Cats do not strictly have a set color as part of their identity: they can be beige, black, spotted, even hairless! And even so, many methods don’t require the property about it’s color, so we could model it like this:

#[derive(Copy, Clone)]
struct Rgb {
    r: u8,
    g: u8,
    b: u8,
}

struct NoColor;

trait Color {
    fn what_color(&self) -> Option<Rgb>;
}

impl Color for Rgb {
    fn what_color(&self) -> Option<Rgb> {
        Some(self)
    }
}

impl Color for NoColor {
    fn what_color(&self) -> Option<Rgb> {
        None
    }
}

struct Cat<C> {
    name: String,
    color: C,
}

impl<C> Cat<C> {
    fn new<S>(name: S, color: C) -> Self
    where
        S: Into<String>,
        C: Color,
    {
        Self { name: name.into(), color }
    }
}

There is no inherent identity of hair (or lack thereof) on a cat; it’s simply a feature of them, but it’s not strictly core to its identity.

Remember this!

Your struct/enum, whenever it takes methods that are bounded, should only assume those features on a method call, not on the entire object. This makes a couple things clear and simple:

  1. The burden of satisfying the given trait bounds falls upon the caller, not you.
  2. You only get what you pay for: if you specify some methods that only work when certain bounds are satisfied and the caller does not provide those but tries to use the method, the compiler will tell them that.
  3. A method only has the capabilities that the bounds on it describe (compartmentalization).

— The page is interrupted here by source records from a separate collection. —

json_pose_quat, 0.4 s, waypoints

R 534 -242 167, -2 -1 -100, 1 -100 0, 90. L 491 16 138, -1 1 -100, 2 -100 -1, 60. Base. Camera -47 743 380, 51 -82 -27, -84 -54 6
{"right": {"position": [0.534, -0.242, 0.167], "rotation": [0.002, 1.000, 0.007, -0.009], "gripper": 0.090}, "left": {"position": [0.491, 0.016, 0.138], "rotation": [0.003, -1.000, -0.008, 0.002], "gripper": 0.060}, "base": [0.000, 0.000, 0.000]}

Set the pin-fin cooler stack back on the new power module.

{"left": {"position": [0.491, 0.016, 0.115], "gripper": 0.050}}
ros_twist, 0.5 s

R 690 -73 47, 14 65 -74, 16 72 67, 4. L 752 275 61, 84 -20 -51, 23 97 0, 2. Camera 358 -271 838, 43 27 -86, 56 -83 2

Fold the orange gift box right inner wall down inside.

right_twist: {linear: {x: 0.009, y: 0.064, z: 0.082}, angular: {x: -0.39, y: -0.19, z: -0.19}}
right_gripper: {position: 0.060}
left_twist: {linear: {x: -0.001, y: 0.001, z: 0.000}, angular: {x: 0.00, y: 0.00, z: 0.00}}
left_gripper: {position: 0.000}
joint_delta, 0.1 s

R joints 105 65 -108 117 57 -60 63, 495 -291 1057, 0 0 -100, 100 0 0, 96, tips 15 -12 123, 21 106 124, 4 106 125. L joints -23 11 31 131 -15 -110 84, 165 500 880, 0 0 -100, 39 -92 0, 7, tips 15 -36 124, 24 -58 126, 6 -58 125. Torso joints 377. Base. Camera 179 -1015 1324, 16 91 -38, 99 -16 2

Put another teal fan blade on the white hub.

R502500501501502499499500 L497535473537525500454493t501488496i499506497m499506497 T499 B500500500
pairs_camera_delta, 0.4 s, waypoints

Furthermore, you do not have to be strict about inherent identity and bounding traits on the struct/enum. Inherent identity as far as the caller is concerned lies only in how they can construct that object, meaning that the following two appear and function the same to the caller:

struct InherentIdentity<T: SomeTrait> {
    item: T,
}

impl<T: SomeTrait> InherentIdentity<T> {
    fn new(item: T) -> Self {
        Self { item }
    }
}
struct NoInherentIdentity<T> {
    item: T,
}

impl<T> InherentIdentity<T> {
    fn new(item: T) -> Self
    where
        T: SomeTrait,
    {
        Self { item }
    }
}

And in fact, many Rust programmers write inherent identity the second way, because it’s less verbose, but you just have to be super careful with how your object can be constructed, because if you somehow forget to bound a method that generates you a Circle, you could end up with a metaphysically impossible rectangular circle, thus probably breaking the internal assumptions of the methods of Circle. If that worries you, you can always bound an entire impl block and do all your assumptions in there.

Ownership

There’s a lot to cover here, so for the most part, I will give super high level overviews and maybe an example or two.

When can I return owned values?

Owned values can only be returned in three instances:

  1. They are Copyable.
  2. The owned value is created inside the function.
  3. When they are transferring ownership.

Copyable values

Copy is a trait that instructs the compiler that a value is trivially copyable (values can be bitwise copied). Any type that contains some form of reference cannot implement Copy, because a bitwise copy on that value would copy the reference, not the value underneath the reference. The copied reference means that there would be two pointers to the inner value, so when the first value you copied goes out of scope, it will deallocate that memory, leaving you with two problems:

  1. Your underlying data is now missing in your second value.
  2. Assuming you don’t try to interact with that missing data (unlikely), once the second value goes out of scope, it will try to free empty memory (double free!).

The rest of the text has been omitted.